My Key Lessons Learned
  1. People are the Core of Transformation:

Success hinges on the people driving the transformation. Invest in their development, create a supportive environment, and ensure they understand and embrace the vision.

  1. Fail Fast, Learn Faster:

Embrace a culture that celebrates experimentation and learning from failures. This accelerates the pace of innovation and ensures that mistakes serve as valuable learning opportunities. Acknowledge that the digital landscape is in a constant state of flux. Be prepared to pivot and adjust strategies as needed. Flexibility allows for seizing new opportunities and mitigating risks effectively.

  1. Balance Innovation with Stability:

While innovation is crucial, it must be balanced with the need for stability and operational excellence. Strive for a harmonious coexistence of cutting-edge solutions with robust, reliable systems.

  1. Communicate Relentlessly:

Effective communication is the bedrock of successful transformation. Ensure that the vision, progress, and wins are consistently communicated across the organization. This needs to occur up, down, and across the organization more often than you may imagine. Teams attention spans are short and they will need reinforcement regularly to maintain awareness, interest, and collaboration.
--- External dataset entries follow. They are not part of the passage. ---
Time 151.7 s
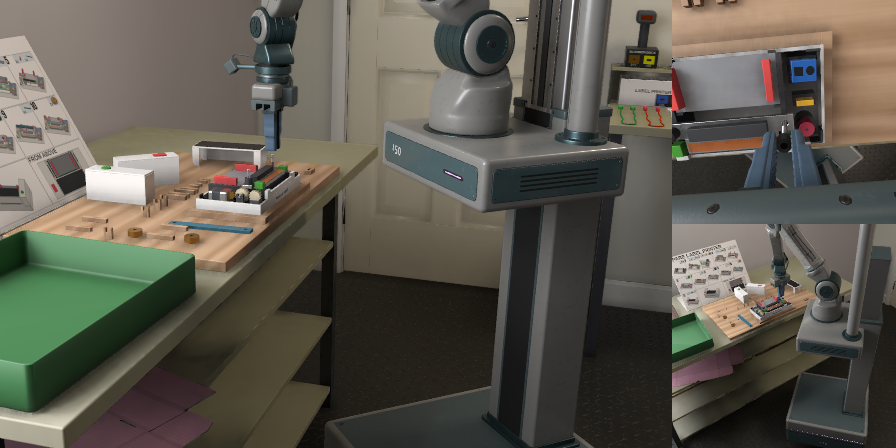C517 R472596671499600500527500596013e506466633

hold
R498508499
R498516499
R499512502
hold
  1. Manage Competing Priorities:

Since a digital transformation may span many years of work, two things are likely to happen. First, fatigue in the organization will happen.  Often, teams are doing their day jobs and trying to support new capabilities being built. Consultants may also be a part of the transformation and it’s just a reality that fatigue will occur towards the consultants and their seemingly endless meetings and action items.  Leaders must be aware and consistently address fatigue to let teams know they are valued and work to maintain momentum. Second, there will inevitably be new initiatives that are suddenly competing for attention and effort.  Acquisitions, competitive shifts, market dynamics, and other factors are simply the reality today. You and your teams have to be ready to address and pivot.

In conclusion, a successful digital transformation is a multifaceted endeavor that requires strategic vision, committed leadership, and a culture of adaptability. By following these principles and heeding the key lessons learned, organizations can navigate this transformative journey with confidence and achieve enduring success in the digital age.

Rob Milstead is a seasoned digital leader having led large initiatives in numerous companies over the last 30 years. He has experience in consulting and corporate leadership connecting business strategy, enterprise technology, and exceptional customer experiences.